おいてあったタオルで月島の頬から出ている血をふこうとするが月島に手を撥ね退けられる。
「どうしてよ!なんで助けたの!」
慎悟は頭をかいた。理由は言ったのにまた月島は聞いている。精神状態が不安定なのかと、慎悟は考えた。
「ねえ。答えてよ!」
「答えるから少し黙れ」
慎悟が急にまじめな顔になっていった。。
「なによ、いきなり・・・」
「オレはケン・・・、オレの両親を殺したこの男を助けたからって無罪にするつもりは無いんだ。
麗奈、運命方程式って知ってるか?」
「は?」
「世の中の運命はすべて方程式で説明ができる。その方程式により、世の中の幸せは常に一定に保たれている」
「何を言っているの?」
「どこかで幸せになるはずの人が、幸せになれなかった。その分の幸せは、他の誰かがもらうことができる。

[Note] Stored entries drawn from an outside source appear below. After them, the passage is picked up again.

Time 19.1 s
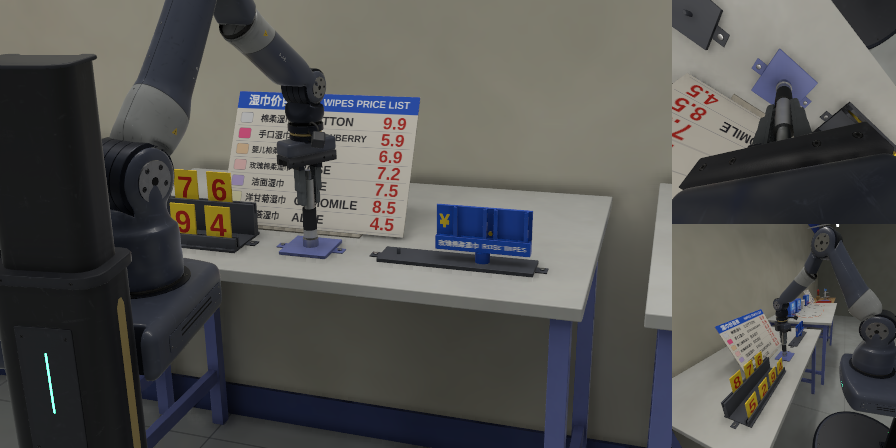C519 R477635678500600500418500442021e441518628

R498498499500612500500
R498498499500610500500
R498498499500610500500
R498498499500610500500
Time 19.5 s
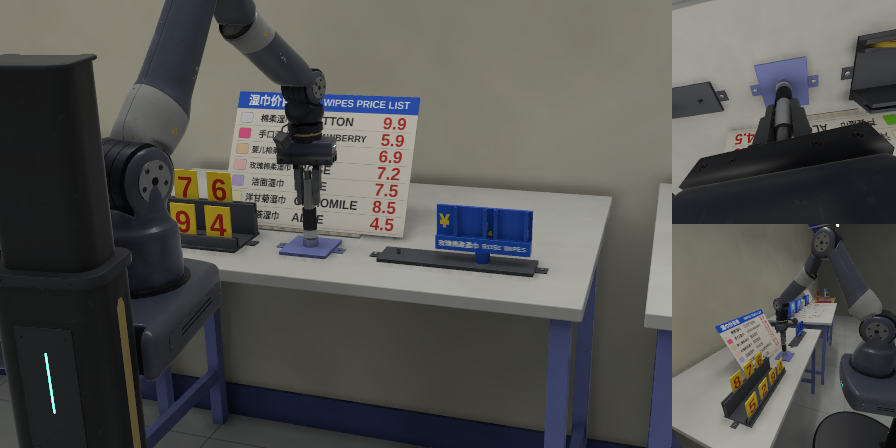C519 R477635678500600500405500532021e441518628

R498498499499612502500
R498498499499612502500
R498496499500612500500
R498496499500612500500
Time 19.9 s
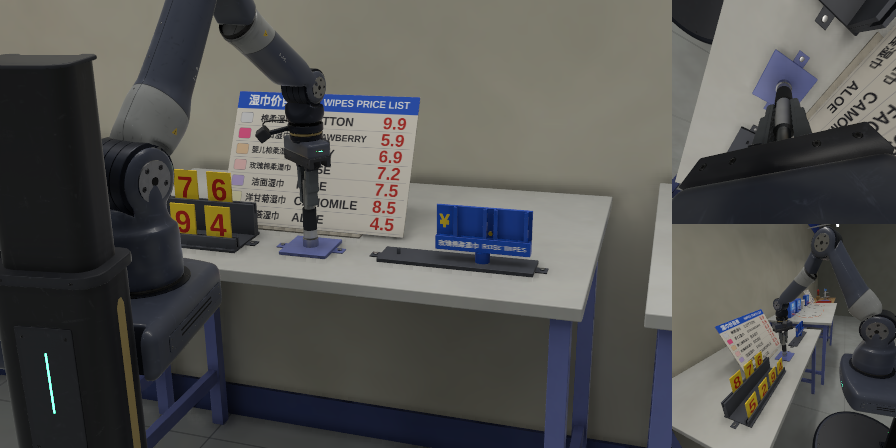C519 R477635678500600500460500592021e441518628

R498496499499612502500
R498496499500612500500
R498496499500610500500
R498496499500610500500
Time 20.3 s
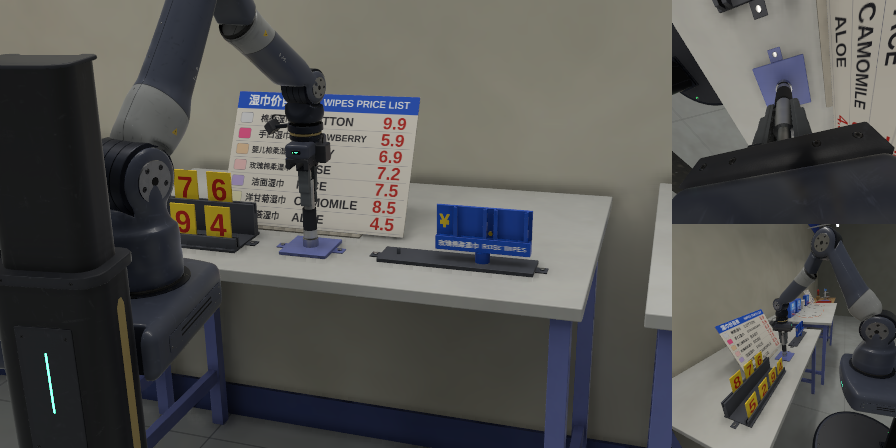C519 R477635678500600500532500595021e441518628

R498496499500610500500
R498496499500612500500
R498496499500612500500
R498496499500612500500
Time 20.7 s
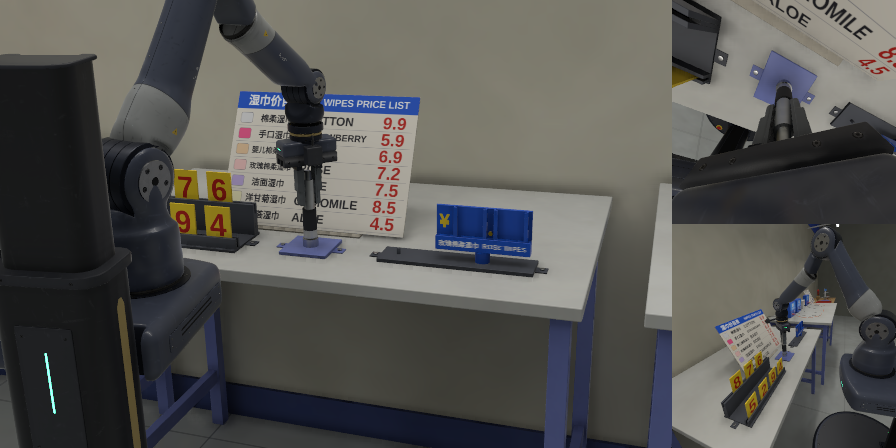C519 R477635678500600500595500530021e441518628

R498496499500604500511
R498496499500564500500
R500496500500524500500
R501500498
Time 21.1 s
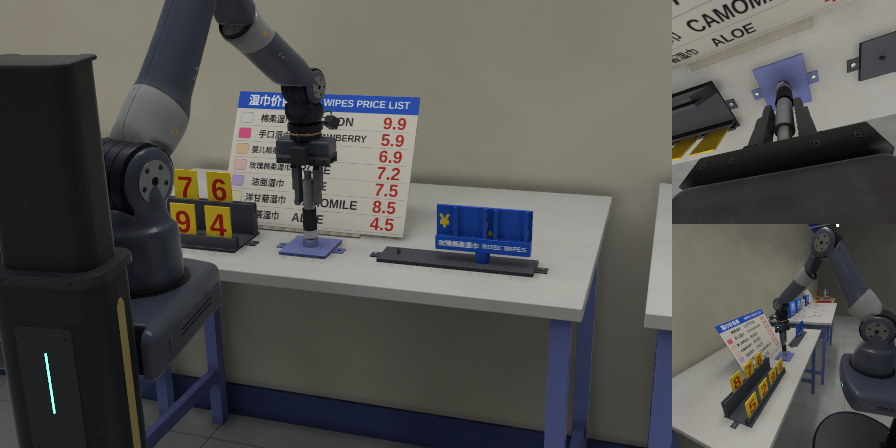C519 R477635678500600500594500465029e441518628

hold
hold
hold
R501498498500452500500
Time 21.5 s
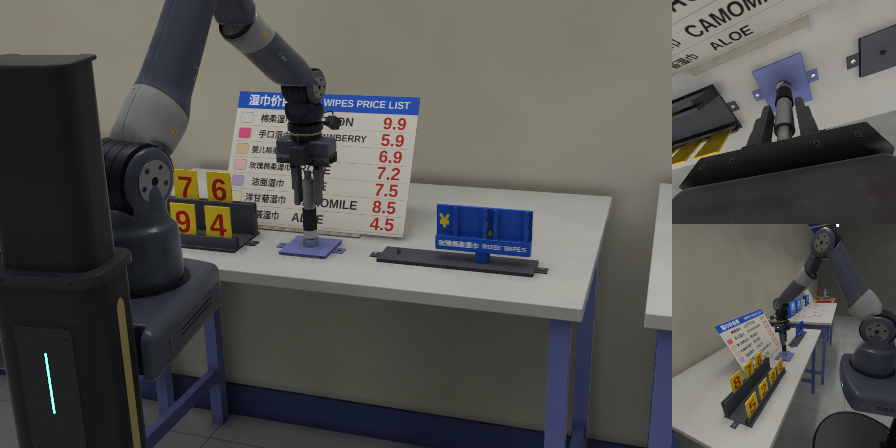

俺は、こいつに死んでもらっちゃ困るんだ。生きて、オレの親が苦しむはずだった分苦しんでもらって、幸せになるはずだった分こいつには幸せになってもらう。そうじゃなきゃいけないんだ。」
「でも・・・」
「反論するな」
「反論するわよ!」
月島が立ち上がって怒鳴った。
助手席でジョンが月島を見るが両刃に前を向かされた。
「慎悟はこの男にそうして欲しいのかもしれないわよ!でもご両親が生きていたらそう思わないかもしれないじゃない!私に言わせればこんなやつ死んで当然なのよ!」
「とりあえず座れよ」
熱くなる月島にあくまで冷たく返事をする慎悟。
「麗菜。おまえはこの男は死んで当然なんだな?」
「そうよ!死んで当然よ」
「おまえにそんなことを決める権利があるのか?」
月島が何か言おうとするが何もいえない。慎悟の言うとおり、誰にもそんな権利は無い。
「えらくなったもんだな、月島。おまえにそれを決める権利があるのか?」
「それは・・・」
「月島、もうやめよう。まだ何か言いたいのならあとで聞いてやるよ」
「でも・・・」
麗菜はまだ何か言いたそうだ。
「月島、オレがケンと話していた言葉がわかったか?」
慎悟が話を変える。
「英語はわからなかったわ。日本語のところはちょっと聞いただけでやめたわ。なんとかロープを切ろうとしたんだけど無理だったわ」
「そんな華奢な体じゃあな・・・」
慎悟が絶対に聞こえないような声で言ったが月島にはちゃんと聞こえていた。
「こんど体鍛えさせてよ!」
そういって月島は慎悟の頭をなでる。
「いいけど・・・。ところで、じゃあ英語の部分はほとんど聞いていなかったんだ?」
「ほんとんどどころじゃないわ、まったくよ」
月島はそういって伸びをした。
「私英語苦手なのよね。中学、高校と英語は3だったのよ。リスニングなんかまったくだめだったわ」
「あっそう・・・」
慎悟はそういってほっと胸をなでおろした。
もし月島に英語の内容がわかっていたらケンのことでまた言い争いをすることになるからだ。慎悟はそれは避けたかった。ケンとの戦いで疲れているのに今はそのことで体力を失いたくなかった。
「私少し眠らせてもらっていい?」
「ああ、オレも寝るつもりだから。運転は両刃に任しておけば心配は無いだろうから」
慎悟はそういって椅子の下に置いてある毛布をかぶって目をつぶった。すぐにスースーと寝息が聞こえてきた。
月島はそれを見て微笑んだ。そして窓の外を見た。すでに雨の勢いが弱いところまでヘリが来ていた。月島はじっと海を見ていた。しばらくして彼女の目から涙がこぼれた。